I've been having a go at replicating his project and wrapping it up in a docker build and i wondered, Can I connect both Ben's Alexa automation project, and Adrian's Image classifier API? It turns out we can!

Using the Alexa API as Ben did in his videos, we can setup a new skill and send that to our Alexa/Echo device, have that then send a HTTPS POST to a web service running on the pi, instructing it to take a picture with the Pi Camera. We then get the Pi to send that photo to the tensorflow classifier API, return the results to the Pi and then have Alexa read it out for us. I noticed a few comments under Ben's video about the issue over running this service as HTTPS w/ SSL so hopefully i can also cover how we can overcome that later in this post.

There is quite a bit going on here, so im going to split it up into 3 sections.

Part 1 - Configuring the Alexa skill in the Amazon developers portal.

Just as Ben & Bob did in their video we are going to start with the Alexa Skill. Using your Amazon account details, head over to https://developer.amazon.com/ and login to the portal with the link in the top/right corner.

You should now have the following screen up..

Click the Alexa item and then in the top right you want the "Your Alexa Consoles" > "Skills" Menu item

In the next screen you should get an option to "Switch to the new console" we will do that but if your reading this down the line sometime you may not need to.

In the next screen will be a list of our Alexa skills, here we click on Create Skill and begin the process.

Lets call out new skill Hello 14 and click next to continue..

In the next screen we select "Custom" and then Create Skill and we should end up with the main page looking like the below..

Here is where we cheat a little.

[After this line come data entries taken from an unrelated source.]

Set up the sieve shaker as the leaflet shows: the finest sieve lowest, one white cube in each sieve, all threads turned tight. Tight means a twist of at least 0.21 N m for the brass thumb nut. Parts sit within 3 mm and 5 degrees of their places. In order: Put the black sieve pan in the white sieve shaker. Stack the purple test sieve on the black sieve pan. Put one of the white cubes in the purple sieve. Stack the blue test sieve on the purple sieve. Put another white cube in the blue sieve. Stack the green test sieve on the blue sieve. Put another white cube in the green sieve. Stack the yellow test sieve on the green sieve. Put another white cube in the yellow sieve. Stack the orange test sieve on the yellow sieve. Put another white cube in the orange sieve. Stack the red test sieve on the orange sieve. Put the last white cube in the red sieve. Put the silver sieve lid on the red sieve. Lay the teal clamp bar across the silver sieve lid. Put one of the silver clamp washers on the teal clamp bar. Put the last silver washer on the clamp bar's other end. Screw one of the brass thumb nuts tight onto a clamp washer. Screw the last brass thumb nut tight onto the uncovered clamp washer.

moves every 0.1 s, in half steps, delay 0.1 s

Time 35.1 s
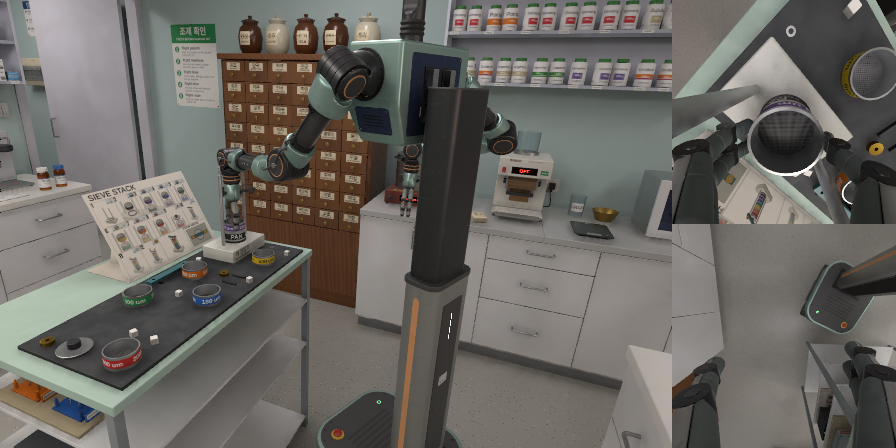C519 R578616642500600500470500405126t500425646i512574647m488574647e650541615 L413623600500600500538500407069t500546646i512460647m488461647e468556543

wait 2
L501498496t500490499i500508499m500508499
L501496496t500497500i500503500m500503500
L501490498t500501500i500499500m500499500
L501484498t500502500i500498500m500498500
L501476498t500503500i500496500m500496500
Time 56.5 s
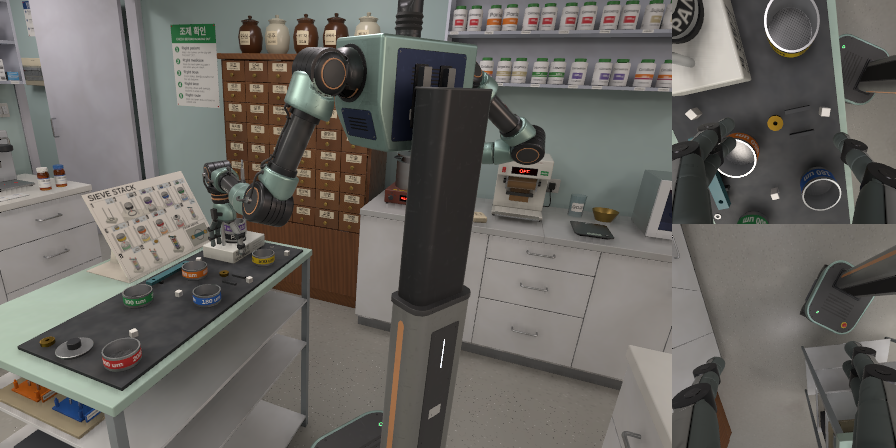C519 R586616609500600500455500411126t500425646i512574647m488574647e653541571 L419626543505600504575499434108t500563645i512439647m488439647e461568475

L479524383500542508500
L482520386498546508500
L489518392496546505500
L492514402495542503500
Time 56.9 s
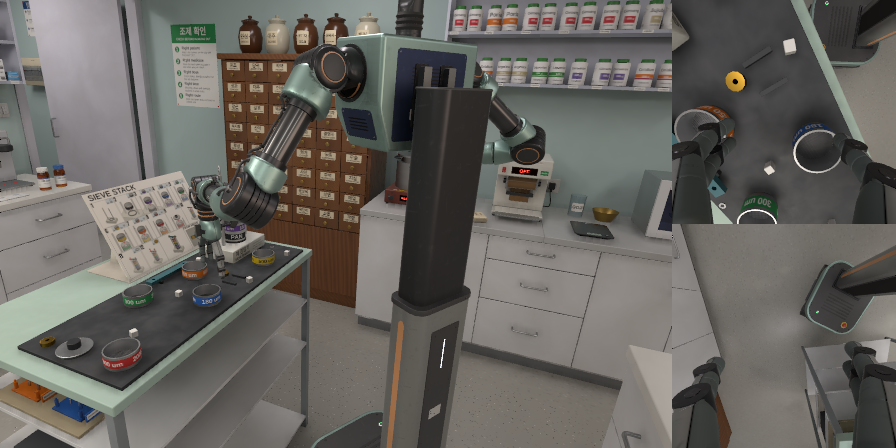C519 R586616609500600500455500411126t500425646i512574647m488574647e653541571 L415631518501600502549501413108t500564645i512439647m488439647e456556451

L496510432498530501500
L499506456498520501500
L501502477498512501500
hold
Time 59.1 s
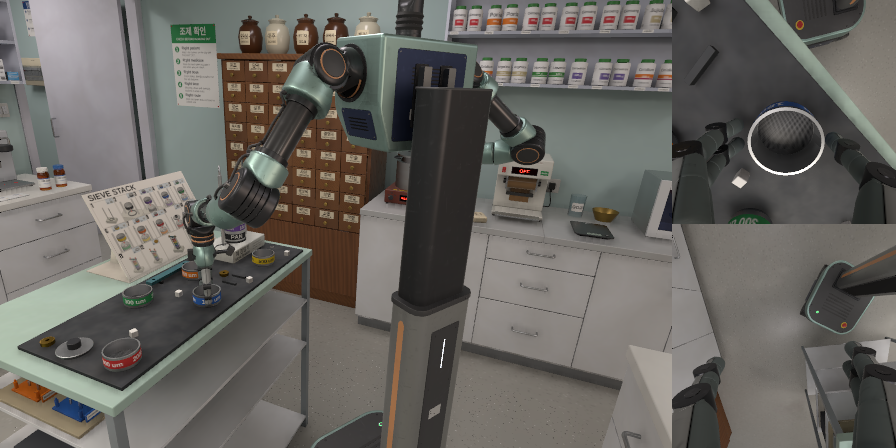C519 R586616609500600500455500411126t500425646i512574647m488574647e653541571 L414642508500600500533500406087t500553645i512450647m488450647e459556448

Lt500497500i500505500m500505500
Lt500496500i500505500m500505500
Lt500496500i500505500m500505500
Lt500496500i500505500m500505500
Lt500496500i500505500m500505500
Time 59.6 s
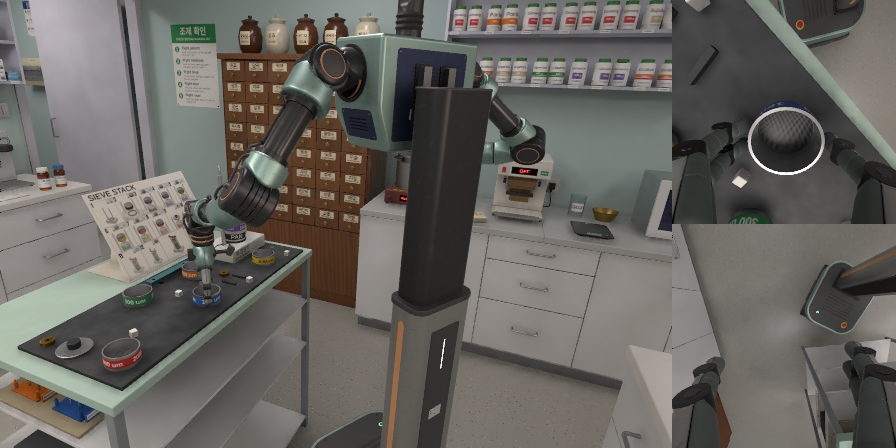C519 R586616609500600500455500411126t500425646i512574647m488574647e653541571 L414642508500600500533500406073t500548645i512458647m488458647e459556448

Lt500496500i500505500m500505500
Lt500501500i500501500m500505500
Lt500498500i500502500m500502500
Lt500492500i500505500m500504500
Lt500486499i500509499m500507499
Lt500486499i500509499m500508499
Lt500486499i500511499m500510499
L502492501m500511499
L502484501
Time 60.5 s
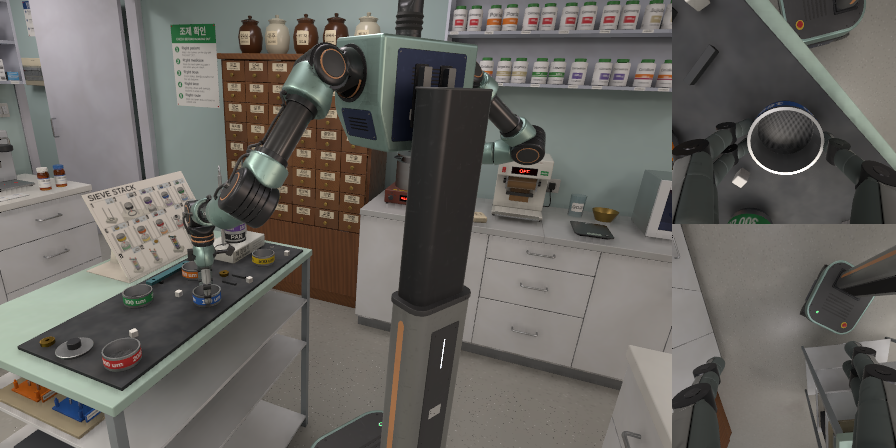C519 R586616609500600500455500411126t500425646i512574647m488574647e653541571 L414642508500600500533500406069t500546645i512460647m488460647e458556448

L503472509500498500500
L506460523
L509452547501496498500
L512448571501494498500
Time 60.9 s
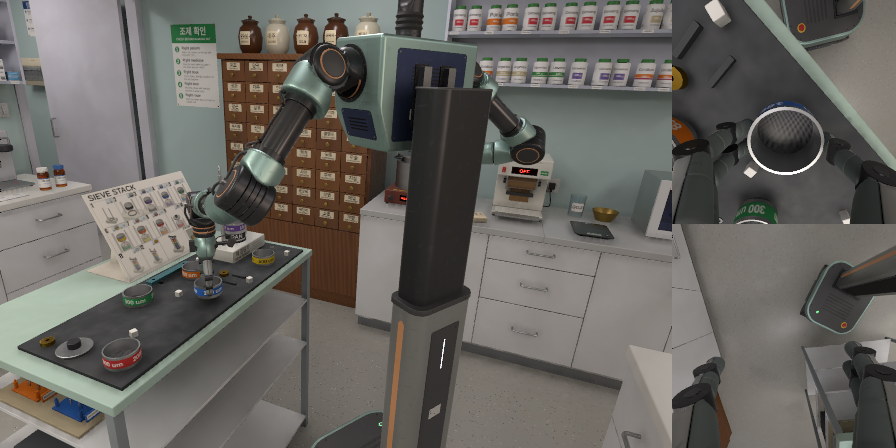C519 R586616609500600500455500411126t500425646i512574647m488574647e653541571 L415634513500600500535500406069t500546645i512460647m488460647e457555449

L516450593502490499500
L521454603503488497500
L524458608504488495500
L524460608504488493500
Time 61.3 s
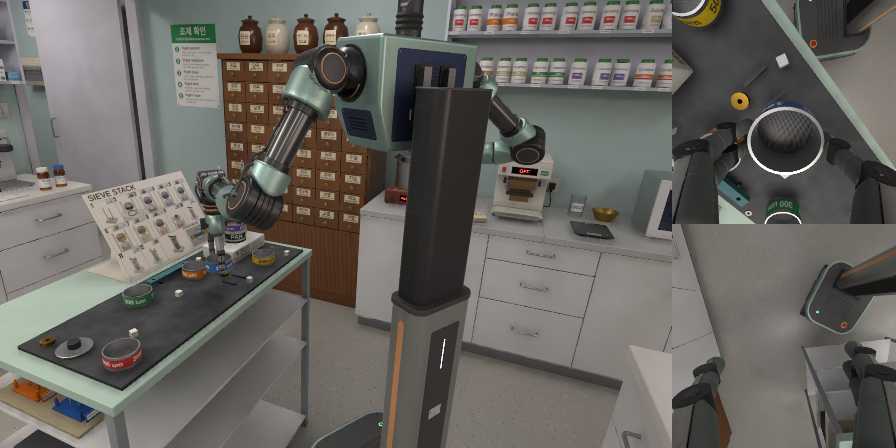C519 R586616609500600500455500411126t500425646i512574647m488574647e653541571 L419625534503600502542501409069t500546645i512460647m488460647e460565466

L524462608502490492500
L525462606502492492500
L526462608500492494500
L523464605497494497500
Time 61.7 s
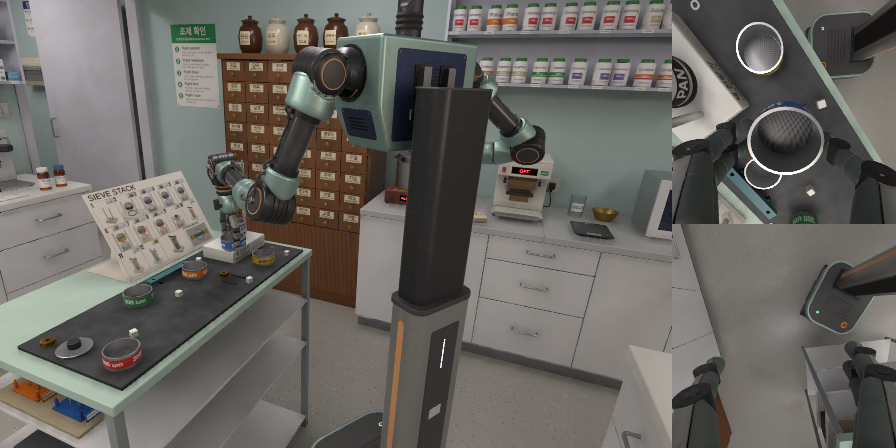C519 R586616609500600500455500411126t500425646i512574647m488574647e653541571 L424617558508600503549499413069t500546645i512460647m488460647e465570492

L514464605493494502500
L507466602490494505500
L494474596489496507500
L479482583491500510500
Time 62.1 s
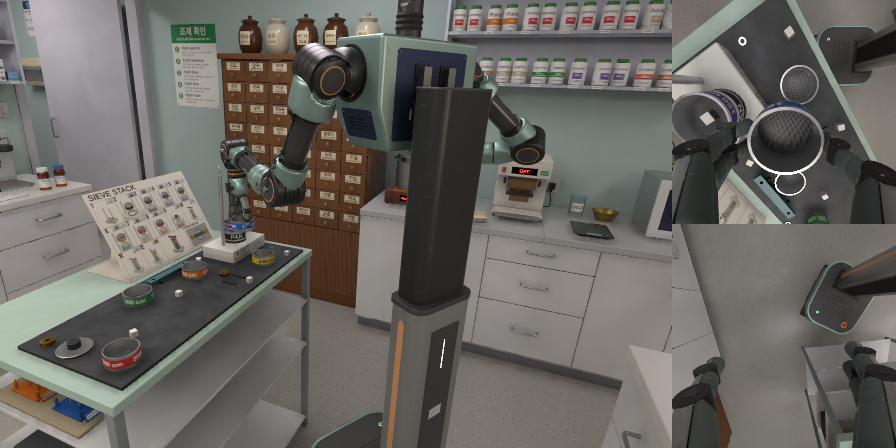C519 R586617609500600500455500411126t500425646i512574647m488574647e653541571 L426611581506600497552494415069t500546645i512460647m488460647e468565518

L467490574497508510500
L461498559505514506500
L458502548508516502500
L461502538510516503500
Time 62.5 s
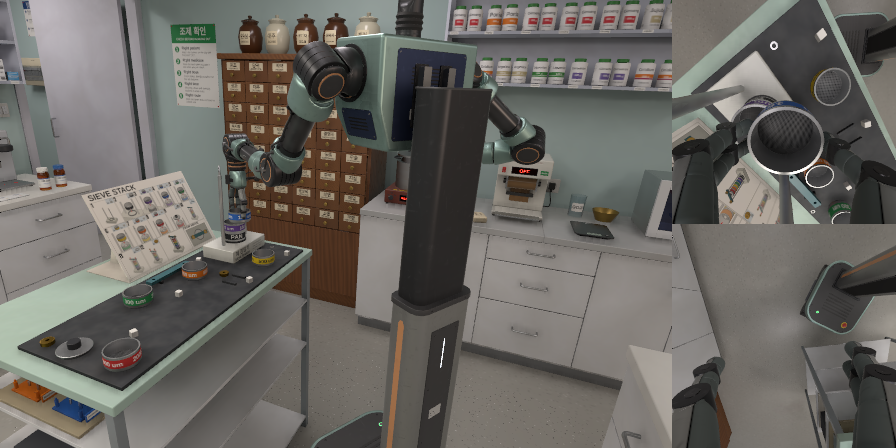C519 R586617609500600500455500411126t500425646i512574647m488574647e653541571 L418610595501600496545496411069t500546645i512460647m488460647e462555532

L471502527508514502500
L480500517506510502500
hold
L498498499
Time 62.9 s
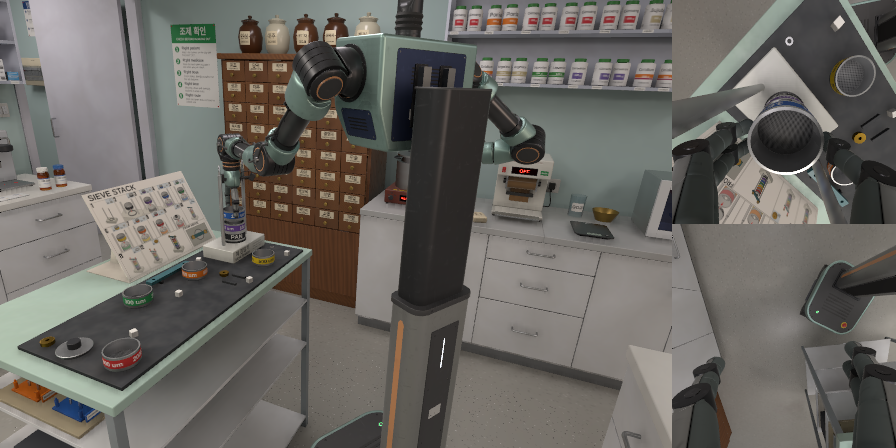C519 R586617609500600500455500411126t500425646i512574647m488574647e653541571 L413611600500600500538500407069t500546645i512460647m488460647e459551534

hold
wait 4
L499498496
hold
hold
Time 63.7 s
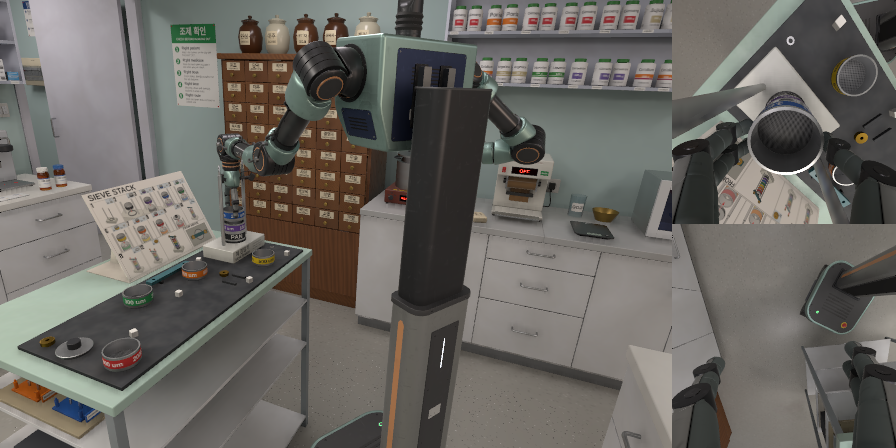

We wont be setting up any "Intents" as Ben did in his Film. Instead we will use the simple call to our Intent "Hello 14" to launch the python code on the pi to callisfy the image.

On the left hand side of the screen go into the JSON editor, clear everything that is in there and paste in the following code. I have included an example of 1 intent in the JSON this is only because the editor gets a bit funny if we dont have any specified.

{
    "languageModel": {
        "invocationName": "hello fourteen",
        "intents": [
            {
                "name": "YesIntent",
                "slots": [],
                "samples": [
                    "yes",
                    "sure"
                ]
            }
        ],
        "types": []
    }
}

Once done we then save and build the Alexa model and wait a few minutes for it to complete.

This is as far as we can take it for now. Leave this open as we will need to come back to this in Step 2, once we setup the raspberry pi. We will then have a url that we need to enter into the end point

Part 2 - Setting up the REST API based on Adrian's blog, using docker

I like to automate things. So after reading how to set this up i had a go at scripting the install. For this part as mentioned earlier i took an old PC, set up a fresh install of Ubuntu using the flash drive network installer, took all the defaults and then installed docker. docker is a tool to run apps and services inside containers. Getting it setup is pretty easy and can be done with a few apt-get commands. An install example can be found here

With docker setup we create a folder in our home directory, i called it "docker" We need to add in 3 files to build our image. The first one is the run_keras python file in Adrian's download. all we do is rename it to app.py and change the last line from

app.run()

app.run(host='0.0.0.0')

This will make the service listen on all interfaces in the docker instance.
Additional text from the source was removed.